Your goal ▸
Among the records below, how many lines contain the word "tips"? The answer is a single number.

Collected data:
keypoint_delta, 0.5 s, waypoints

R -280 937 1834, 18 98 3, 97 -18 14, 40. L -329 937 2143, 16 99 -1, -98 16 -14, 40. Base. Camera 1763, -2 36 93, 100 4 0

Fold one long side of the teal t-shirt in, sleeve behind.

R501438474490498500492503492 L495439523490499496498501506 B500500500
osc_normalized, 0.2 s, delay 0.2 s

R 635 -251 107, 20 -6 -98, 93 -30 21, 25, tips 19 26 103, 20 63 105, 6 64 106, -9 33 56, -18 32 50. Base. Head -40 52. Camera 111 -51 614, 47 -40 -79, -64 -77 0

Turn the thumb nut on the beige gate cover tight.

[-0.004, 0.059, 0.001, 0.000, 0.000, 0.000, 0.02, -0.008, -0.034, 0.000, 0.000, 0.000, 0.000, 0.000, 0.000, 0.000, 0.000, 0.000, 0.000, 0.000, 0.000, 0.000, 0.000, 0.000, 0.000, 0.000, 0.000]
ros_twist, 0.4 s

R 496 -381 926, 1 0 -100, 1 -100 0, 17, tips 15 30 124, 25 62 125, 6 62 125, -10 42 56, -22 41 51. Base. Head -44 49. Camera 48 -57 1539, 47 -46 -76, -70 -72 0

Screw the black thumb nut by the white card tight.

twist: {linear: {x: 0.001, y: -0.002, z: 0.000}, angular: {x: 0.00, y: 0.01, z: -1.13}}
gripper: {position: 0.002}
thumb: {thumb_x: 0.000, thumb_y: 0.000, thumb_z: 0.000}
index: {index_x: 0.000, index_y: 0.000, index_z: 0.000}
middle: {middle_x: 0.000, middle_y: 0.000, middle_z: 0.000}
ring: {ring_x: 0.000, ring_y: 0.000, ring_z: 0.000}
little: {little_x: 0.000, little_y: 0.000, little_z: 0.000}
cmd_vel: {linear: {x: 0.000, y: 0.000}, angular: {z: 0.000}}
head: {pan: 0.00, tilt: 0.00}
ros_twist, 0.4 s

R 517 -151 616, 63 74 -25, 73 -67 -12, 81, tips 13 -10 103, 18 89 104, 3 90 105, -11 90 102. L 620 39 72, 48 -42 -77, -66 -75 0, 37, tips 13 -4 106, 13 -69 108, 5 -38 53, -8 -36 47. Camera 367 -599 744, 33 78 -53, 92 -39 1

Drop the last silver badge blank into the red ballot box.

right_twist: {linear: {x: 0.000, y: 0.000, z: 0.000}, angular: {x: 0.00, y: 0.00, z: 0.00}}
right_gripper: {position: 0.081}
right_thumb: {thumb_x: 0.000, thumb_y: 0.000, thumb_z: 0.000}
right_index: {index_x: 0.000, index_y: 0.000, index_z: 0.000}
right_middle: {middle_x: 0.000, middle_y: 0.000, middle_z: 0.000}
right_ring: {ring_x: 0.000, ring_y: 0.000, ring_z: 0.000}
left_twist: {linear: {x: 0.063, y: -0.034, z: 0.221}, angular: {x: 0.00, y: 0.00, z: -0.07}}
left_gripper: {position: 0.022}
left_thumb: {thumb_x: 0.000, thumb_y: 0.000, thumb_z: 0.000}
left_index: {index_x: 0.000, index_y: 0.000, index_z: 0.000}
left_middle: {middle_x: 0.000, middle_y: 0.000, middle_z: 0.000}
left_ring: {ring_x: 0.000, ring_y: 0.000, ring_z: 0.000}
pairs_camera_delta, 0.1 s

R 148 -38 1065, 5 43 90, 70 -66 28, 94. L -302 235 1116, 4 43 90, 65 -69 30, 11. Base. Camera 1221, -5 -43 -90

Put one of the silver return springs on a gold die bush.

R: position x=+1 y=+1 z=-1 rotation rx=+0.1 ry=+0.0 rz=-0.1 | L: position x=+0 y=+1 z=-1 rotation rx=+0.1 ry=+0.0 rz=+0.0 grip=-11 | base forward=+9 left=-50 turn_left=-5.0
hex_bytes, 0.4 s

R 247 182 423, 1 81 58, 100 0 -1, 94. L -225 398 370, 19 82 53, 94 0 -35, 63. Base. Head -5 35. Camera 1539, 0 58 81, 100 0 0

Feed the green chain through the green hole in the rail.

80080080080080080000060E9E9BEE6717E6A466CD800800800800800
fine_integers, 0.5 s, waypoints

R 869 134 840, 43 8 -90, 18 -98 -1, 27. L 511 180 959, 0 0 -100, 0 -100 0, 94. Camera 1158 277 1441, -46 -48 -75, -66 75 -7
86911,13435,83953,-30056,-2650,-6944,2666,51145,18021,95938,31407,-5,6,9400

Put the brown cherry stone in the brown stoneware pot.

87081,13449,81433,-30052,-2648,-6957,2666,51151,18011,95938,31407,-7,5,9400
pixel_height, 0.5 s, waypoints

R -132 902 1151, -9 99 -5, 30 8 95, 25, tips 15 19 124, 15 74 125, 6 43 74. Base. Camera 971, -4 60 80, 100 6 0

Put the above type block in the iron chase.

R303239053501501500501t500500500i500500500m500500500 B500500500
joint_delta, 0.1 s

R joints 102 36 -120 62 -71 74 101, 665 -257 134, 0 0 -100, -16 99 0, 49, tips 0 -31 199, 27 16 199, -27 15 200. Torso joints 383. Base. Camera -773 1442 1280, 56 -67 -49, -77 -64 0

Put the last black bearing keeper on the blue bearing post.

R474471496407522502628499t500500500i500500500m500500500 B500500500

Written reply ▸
5